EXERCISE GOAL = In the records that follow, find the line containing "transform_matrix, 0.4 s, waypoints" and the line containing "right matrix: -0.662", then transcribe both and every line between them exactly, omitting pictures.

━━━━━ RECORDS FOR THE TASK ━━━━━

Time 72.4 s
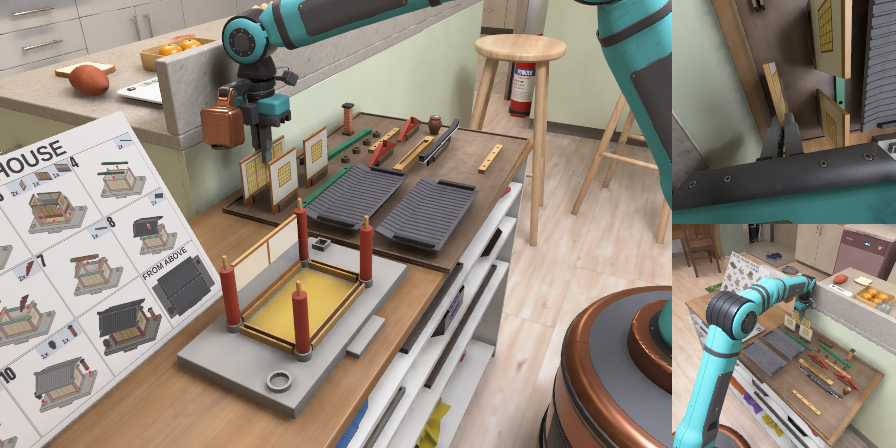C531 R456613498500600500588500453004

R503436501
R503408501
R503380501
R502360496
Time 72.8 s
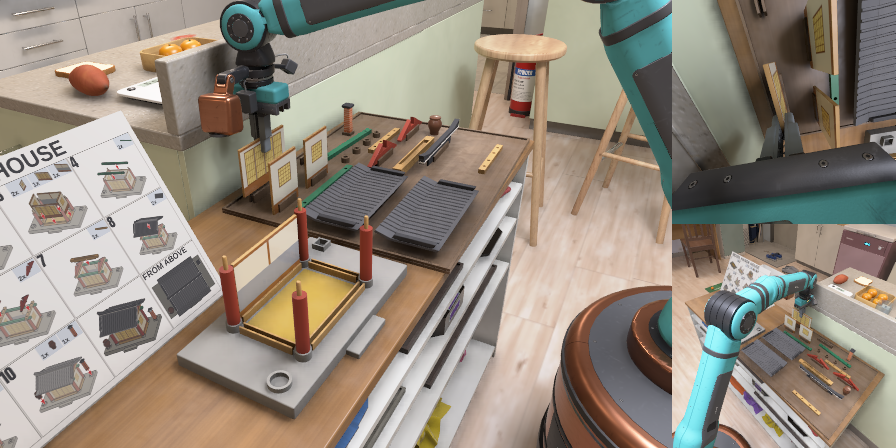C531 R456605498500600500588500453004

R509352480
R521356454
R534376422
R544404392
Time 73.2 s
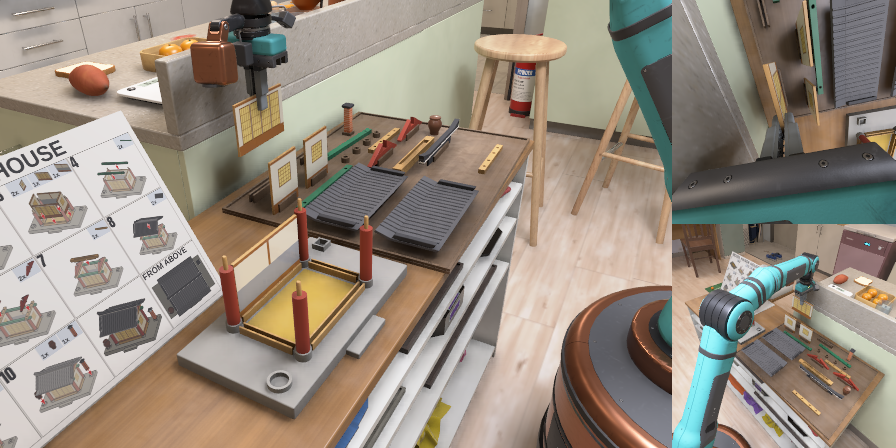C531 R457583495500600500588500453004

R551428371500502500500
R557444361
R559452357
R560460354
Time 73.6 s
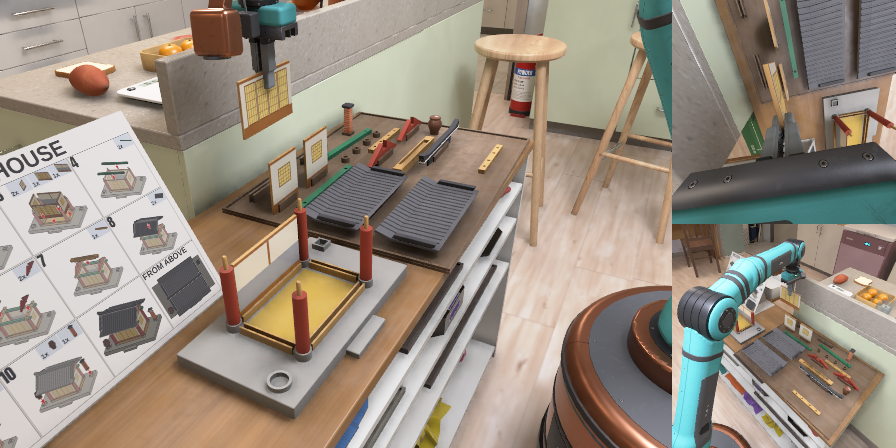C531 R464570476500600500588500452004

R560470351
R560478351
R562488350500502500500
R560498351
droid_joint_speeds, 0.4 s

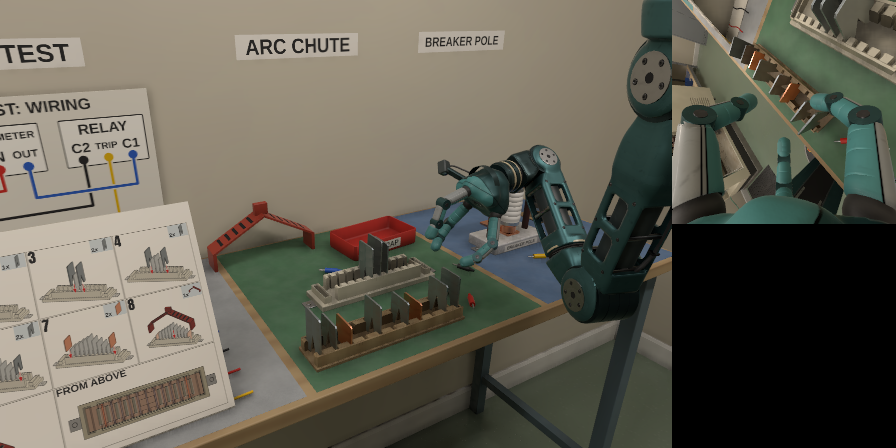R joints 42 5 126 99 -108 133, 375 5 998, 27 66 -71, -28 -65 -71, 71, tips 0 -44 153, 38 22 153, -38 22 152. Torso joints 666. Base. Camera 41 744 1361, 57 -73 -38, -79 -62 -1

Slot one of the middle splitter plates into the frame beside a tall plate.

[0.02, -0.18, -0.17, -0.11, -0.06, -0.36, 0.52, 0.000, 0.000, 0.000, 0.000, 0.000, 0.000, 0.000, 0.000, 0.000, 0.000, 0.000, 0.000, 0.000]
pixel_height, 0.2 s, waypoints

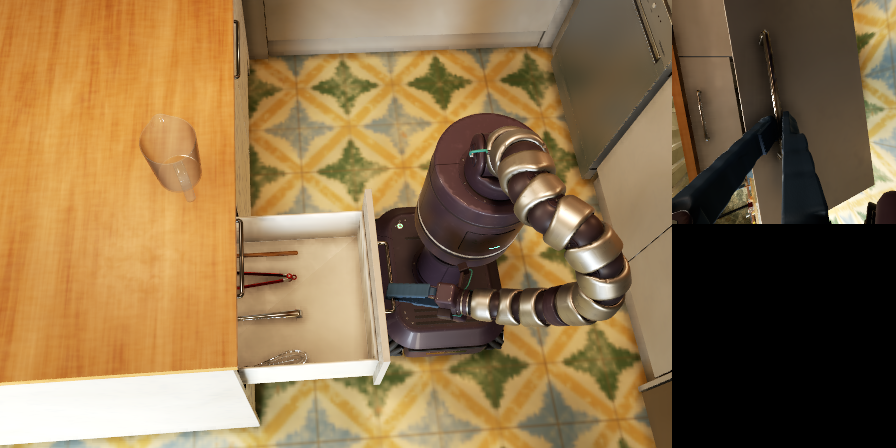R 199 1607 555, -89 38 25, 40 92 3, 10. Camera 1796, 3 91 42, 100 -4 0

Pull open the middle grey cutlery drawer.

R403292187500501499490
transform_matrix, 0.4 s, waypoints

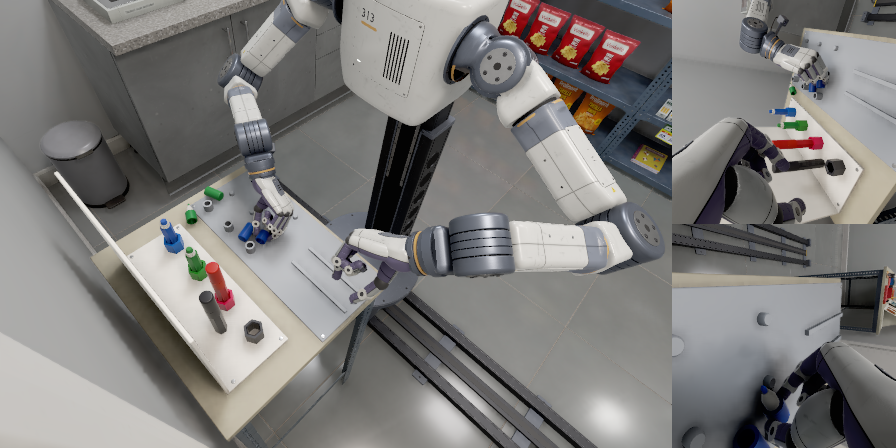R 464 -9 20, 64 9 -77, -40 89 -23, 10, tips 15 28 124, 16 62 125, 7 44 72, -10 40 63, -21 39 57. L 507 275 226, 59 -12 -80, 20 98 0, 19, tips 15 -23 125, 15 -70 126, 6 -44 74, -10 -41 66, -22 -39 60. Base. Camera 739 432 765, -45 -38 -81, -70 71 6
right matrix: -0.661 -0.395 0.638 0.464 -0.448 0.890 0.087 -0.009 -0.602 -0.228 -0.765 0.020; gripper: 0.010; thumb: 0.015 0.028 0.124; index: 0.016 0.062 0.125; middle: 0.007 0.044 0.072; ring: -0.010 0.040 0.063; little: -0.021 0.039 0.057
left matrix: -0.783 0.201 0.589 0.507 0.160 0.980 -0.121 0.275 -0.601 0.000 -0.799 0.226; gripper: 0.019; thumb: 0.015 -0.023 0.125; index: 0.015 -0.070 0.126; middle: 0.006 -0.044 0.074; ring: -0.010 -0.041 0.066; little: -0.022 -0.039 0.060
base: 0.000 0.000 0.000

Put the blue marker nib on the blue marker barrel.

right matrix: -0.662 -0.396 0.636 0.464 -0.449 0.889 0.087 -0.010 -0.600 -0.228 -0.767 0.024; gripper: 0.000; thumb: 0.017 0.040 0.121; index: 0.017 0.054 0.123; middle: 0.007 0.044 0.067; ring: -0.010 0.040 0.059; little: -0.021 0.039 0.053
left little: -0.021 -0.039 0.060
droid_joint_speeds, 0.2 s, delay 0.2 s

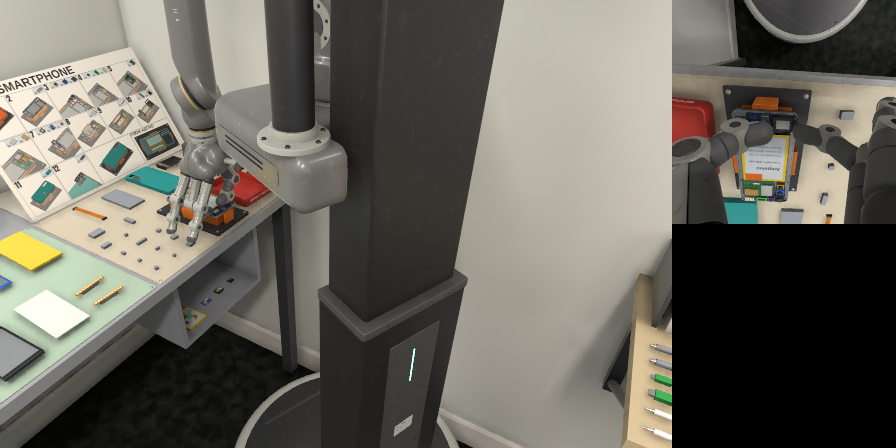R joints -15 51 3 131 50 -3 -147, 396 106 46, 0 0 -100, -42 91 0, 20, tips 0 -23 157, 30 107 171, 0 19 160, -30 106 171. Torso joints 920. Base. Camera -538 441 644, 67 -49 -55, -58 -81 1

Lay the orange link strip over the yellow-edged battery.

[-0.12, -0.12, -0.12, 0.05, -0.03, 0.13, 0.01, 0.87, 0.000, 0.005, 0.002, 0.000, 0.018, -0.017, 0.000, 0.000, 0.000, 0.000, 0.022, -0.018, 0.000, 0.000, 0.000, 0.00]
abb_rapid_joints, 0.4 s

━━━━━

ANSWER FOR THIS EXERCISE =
transform_matrix, 0.4 s, waypoints

R 464 -9 20, 64 9 -77, -40 89 -23, 10, tips 15 28 124, 16 62 125, 7 44 72, -10 40 63, -21 39 57. L 507 275 226, 59 -12 -80, 20 98 0, 19, tips 15 -23 125, 15 -70 126, 6 -44 74, -10 -41 66, -22 -39 60. Base. Camera 739 432 765, -45 -38 -81, -70 71 6
right matrix: -0.661 -0.395 0.638 0.464 -0.448 0.890 0.087 -0.009 -0.602 -0.228 -0.765 0.020; gripper: 0.010; thumb: 0.015 0.028 0.124; index: 0.016 0.062 0.125; middle: 0.007 0.044 0.072; ring: -0.010 0.040 0.063; little: -0.021 0.039 0.057
left matrix: -0.783 0.201 0.589 0.507 0.160 0.980 -0.121 0.275 -0.601 0.000 -0.799 0.226; gripper: 0.019; thumb: 0.015 -0.023 0.125; index: 0.015 -0.070 0.126; middle: 0.006 -0.044 0.074; ring: -0.010 -0.041 0.066; little: -0.022 -0.039 0.060
base: 0.000 0.000 0.000

Put the blue marker nib on the blue marker barrel.

right matrix: -0.662 -0.396 0.636 0.464 -0.449 0.889 0.087 -0.010 -0.600 -0.228 -0.767 0.024; gripper: 0.000; thumb: 0.017 0.040 0.121; index: 0.017 0.054 0.123; middle: 0.007 0.044 0.067; ring: -0.010 0.040 0.059; little: -0.021 0.039 0.053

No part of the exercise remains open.